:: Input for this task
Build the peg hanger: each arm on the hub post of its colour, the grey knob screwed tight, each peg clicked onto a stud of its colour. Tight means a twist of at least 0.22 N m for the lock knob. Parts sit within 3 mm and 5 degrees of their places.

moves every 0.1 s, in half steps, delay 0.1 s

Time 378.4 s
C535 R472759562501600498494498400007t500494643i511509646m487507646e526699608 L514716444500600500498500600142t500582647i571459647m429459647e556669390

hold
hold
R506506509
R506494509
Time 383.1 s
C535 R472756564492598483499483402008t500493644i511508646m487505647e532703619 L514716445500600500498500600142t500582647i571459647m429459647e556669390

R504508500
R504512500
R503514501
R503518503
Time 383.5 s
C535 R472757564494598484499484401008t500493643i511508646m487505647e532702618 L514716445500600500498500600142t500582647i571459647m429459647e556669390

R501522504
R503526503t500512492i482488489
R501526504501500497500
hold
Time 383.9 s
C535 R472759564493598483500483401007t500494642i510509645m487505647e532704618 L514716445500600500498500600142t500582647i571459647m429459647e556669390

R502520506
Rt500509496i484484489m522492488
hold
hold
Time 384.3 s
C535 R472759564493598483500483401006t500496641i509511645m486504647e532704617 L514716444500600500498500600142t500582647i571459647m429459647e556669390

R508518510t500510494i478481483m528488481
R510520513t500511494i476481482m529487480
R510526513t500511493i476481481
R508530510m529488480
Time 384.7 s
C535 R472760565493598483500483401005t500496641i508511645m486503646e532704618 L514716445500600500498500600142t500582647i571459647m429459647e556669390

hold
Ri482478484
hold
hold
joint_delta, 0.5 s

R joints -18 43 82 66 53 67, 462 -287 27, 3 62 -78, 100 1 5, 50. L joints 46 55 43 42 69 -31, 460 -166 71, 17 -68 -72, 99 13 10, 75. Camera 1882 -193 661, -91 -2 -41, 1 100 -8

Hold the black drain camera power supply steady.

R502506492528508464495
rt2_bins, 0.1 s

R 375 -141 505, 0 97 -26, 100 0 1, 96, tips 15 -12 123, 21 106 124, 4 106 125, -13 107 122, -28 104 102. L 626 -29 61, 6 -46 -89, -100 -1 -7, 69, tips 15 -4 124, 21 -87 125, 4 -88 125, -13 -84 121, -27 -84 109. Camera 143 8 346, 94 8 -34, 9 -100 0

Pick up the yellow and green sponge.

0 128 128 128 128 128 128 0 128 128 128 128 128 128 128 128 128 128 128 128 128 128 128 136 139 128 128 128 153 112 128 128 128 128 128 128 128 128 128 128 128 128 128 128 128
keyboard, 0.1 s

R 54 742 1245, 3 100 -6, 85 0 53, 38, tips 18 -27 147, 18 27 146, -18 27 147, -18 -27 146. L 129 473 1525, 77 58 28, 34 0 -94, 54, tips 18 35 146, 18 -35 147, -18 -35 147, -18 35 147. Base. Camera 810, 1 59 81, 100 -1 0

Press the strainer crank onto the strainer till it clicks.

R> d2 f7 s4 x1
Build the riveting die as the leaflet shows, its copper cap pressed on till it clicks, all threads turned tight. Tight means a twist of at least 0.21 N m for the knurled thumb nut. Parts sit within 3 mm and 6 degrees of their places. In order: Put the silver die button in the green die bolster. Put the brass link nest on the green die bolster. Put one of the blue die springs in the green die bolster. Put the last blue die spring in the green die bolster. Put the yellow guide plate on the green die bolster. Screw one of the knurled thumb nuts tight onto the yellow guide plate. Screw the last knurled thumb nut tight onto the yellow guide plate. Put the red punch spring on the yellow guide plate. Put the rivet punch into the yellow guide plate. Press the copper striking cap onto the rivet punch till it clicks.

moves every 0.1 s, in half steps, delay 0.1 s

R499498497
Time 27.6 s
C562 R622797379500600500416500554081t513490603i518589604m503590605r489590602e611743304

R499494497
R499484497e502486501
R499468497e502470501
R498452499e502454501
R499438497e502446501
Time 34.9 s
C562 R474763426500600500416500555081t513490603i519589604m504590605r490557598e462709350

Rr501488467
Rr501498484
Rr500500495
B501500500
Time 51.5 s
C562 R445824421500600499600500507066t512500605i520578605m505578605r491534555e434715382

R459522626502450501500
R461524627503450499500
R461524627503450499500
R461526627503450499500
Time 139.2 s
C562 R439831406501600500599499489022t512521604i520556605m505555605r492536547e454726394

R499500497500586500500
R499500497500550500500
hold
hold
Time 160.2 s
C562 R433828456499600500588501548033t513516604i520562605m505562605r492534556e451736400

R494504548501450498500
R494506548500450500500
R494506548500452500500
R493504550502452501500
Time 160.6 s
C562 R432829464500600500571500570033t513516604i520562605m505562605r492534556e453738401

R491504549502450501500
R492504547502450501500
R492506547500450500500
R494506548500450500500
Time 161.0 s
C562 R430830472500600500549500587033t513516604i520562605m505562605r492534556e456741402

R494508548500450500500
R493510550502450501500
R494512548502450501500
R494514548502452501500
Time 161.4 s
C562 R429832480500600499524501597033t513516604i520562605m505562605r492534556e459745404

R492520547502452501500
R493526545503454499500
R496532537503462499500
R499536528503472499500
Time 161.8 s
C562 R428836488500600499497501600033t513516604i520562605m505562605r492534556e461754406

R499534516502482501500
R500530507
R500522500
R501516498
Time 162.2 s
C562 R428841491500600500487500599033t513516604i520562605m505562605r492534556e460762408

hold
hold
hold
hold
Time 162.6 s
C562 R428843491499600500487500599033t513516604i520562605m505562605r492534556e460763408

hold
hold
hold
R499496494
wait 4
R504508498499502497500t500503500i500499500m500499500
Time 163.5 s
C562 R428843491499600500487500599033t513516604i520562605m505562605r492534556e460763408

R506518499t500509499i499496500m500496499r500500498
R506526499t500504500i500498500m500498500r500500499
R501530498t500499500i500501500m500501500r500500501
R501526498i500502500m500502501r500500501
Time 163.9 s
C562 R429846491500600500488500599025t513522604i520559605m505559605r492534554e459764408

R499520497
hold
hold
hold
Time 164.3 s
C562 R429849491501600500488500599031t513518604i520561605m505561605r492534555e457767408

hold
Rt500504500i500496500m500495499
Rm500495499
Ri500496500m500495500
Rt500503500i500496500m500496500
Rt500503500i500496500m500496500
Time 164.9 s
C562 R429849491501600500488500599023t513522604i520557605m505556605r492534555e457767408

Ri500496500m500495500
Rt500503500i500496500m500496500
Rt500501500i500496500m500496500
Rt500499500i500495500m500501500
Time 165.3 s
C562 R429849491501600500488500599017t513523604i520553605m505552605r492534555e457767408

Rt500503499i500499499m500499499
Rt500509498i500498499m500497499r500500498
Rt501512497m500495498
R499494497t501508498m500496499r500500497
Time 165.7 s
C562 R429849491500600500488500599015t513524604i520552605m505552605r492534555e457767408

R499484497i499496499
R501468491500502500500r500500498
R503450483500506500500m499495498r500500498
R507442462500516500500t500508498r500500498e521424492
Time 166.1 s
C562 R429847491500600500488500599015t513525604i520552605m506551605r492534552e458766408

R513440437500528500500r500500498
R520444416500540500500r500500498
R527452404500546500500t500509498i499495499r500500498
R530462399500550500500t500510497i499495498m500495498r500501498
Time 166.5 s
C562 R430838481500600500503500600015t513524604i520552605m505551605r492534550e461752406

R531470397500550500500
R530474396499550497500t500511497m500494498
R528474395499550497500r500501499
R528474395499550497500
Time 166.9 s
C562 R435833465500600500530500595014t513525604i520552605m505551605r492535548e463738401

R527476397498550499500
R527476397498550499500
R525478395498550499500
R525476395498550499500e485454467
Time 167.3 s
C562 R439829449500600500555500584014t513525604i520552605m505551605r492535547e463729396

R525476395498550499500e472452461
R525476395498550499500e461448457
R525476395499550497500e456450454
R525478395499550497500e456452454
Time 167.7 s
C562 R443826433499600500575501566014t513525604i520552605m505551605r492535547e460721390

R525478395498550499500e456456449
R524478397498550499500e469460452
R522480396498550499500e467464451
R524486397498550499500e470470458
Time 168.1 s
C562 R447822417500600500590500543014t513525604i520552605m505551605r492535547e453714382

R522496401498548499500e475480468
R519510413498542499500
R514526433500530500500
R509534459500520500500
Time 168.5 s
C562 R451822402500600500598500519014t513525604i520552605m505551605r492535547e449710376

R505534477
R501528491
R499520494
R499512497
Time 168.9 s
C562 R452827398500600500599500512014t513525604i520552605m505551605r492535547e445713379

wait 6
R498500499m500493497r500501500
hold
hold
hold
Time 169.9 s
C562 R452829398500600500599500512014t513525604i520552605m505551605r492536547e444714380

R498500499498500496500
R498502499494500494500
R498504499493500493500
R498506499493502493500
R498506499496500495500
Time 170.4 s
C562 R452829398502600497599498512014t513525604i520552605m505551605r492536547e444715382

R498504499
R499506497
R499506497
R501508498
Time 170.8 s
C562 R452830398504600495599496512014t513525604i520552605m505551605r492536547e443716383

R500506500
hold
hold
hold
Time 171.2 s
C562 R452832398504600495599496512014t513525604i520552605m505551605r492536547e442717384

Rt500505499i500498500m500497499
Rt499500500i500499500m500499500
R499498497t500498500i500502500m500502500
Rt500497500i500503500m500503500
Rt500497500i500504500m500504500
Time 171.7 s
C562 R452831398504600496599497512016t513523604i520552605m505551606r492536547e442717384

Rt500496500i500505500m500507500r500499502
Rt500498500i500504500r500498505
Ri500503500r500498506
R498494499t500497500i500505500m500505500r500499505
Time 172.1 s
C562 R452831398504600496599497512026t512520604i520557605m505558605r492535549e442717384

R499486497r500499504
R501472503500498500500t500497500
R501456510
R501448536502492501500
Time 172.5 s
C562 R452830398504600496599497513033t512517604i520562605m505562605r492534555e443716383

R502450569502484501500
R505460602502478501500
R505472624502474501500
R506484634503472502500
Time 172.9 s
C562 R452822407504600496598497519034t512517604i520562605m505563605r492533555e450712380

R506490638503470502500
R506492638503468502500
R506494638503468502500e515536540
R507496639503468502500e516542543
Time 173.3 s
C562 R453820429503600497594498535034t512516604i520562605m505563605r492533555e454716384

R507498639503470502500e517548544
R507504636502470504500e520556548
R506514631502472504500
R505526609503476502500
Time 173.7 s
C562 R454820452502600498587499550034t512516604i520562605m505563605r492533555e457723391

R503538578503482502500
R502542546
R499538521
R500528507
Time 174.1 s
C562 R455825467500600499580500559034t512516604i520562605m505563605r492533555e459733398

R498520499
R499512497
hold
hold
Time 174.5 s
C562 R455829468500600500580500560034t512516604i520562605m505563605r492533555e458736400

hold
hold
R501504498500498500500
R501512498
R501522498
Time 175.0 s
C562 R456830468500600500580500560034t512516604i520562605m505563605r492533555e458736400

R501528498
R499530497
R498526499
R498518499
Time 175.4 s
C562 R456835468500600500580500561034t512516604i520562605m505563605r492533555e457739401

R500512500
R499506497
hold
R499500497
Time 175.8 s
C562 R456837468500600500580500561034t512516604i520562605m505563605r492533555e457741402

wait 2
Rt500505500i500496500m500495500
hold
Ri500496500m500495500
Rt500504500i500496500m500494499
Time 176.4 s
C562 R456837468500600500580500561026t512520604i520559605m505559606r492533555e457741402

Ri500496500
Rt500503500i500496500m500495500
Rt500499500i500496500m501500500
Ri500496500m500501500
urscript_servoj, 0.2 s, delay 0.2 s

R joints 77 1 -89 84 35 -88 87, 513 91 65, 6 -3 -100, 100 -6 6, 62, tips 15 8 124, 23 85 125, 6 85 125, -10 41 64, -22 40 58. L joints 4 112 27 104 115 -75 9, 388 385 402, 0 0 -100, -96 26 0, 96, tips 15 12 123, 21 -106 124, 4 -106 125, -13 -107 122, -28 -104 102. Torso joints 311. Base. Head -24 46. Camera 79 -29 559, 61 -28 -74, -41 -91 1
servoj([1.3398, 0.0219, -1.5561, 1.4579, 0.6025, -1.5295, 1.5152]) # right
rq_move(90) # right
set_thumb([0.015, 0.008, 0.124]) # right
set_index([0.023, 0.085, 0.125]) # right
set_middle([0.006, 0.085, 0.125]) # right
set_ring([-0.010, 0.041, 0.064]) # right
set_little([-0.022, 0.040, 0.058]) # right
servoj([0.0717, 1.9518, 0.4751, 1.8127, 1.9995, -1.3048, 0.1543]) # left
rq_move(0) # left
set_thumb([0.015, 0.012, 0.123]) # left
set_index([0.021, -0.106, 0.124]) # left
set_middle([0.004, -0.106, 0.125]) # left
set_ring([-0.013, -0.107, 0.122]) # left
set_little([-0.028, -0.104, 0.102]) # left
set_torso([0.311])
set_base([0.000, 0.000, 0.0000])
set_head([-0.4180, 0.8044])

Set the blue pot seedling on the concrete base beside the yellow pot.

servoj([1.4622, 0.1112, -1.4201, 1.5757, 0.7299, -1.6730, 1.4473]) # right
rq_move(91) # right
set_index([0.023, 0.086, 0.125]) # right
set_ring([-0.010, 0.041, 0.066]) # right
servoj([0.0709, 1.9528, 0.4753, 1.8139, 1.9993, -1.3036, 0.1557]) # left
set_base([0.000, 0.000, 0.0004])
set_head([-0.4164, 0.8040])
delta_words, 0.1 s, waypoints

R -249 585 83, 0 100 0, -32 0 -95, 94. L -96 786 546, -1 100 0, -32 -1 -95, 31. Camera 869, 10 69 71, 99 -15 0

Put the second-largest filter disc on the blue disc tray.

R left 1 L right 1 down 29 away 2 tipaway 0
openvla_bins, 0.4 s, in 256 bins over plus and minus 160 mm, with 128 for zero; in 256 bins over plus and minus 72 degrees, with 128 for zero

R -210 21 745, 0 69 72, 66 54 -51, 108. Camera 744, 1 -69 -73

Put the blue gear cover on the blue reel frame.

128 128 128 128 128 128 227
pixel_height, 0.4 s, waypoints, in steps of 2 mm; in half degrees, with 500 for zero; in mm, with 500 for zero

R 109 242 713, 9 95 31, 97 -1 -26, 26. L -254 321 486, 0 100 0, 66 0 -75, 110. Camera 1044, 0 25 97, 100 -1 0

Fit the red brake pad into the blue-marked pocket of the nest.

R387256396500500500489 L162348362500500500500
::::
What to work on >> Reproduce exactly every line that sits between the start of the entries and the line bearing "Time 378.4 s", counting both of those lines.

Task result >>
Build the peg hanger: each arm on the hub post of its colour, the grey knob screwed tight, each peg clicked onto a stud of its colour. Tight means a twist of at least 0.22 N m for the lock knob. Parts sit within 3 mm and 5 degrees of their places.

moves every 0.1 s, in half steps, delay 0.1 s

Time 378.4 s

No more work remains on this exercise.